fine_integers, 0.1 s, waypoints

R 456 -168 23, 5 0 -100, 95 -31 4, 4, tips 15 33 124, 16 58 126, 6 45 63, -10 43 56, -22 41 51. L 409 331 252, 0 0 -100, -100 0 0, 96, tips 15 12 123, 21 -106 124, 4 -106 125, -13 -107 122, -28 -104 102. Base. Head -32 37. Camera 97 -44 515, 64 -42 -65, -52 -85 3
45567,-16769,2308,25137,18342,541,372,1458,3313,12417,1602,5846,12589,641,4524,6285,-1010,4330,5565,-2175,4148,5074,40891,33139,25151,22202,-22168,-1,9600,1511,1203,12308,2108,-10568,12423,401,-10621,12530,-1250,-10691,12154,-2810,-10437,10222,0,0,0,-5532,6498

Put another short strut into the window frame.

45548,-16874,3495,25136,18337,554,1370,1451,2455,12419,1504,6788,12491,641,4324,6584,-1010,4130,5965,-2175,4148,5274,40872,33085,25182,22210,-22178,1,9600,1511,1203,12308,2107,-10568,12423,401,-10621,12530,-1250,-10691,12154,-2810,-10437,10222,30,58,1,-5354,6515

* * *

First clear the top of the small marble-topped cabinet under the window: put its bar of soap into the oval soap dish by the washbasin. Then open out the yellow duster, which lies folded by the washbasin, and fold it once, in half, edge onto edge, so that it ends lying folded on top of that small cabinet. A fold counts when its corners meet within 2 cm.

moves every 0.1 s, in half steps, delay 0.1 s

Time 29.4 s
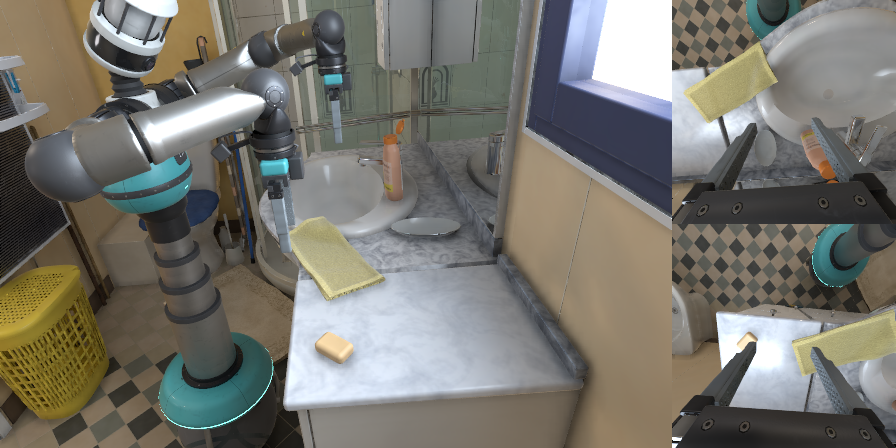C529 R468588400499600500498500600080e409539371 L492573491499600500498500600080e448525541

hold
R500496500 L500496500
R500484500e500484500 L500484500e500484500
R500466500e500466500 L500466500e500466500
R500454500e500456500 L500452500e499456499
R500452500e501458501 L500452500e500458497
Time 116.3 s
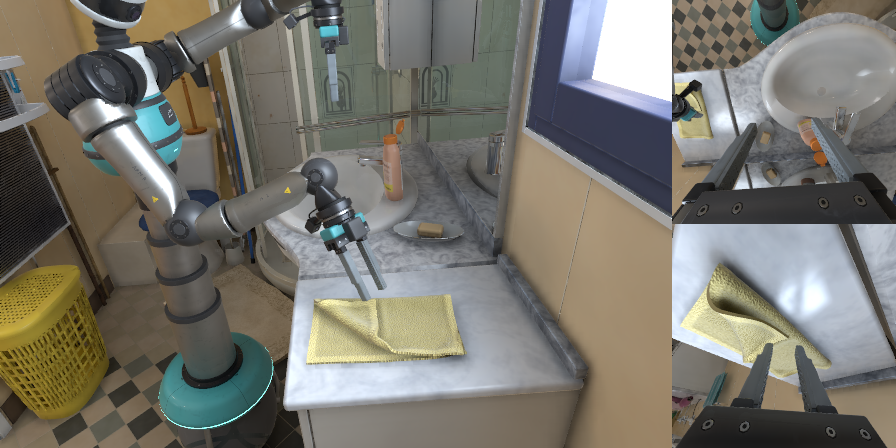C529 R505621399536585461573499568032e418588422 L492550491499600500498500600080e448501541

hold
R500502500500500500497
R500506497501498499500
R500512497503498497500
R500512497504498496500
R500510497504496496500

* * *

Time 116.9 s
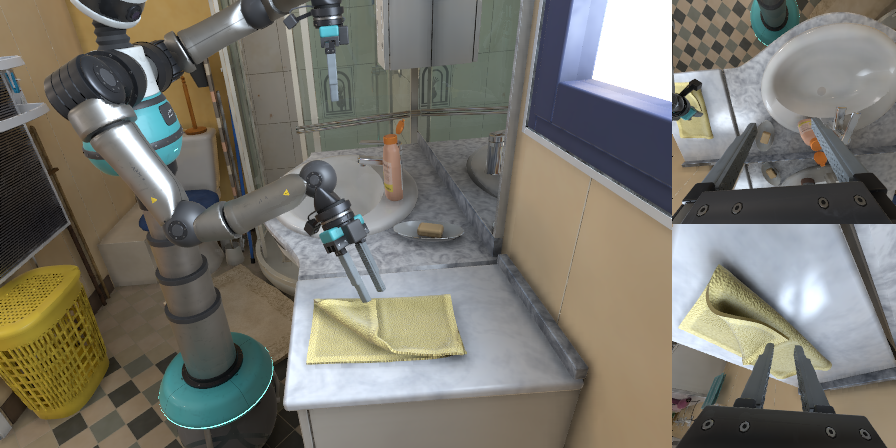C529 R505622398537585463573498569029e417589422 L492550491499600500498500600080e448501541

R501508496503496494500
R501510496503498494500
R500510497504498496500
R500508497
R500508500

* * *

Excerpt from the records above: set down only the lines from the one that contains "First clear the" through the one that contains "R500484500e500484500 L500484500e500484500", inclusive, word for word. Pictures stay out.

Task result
First clear the top of the small marble-topped cabinet under the window: put its bar of soap into the oval soap dish by the washbasin. Then open out the yellow duster, which lies folded by the washbasin, and fold it once, in half, edge onto edge, so that it ends lying folded on top of that small cabinet. A fold counts when its corners meet within 2 cm.

moves every 0.1 s, in half steps, delay 0.1 s

Time 29.4 s
C529 R468588400499600500498500600080e409539371 L492573491499600500498500600080e448525541

hold
R500496500 L500496500
R500484500e500484500 L500484500e500484500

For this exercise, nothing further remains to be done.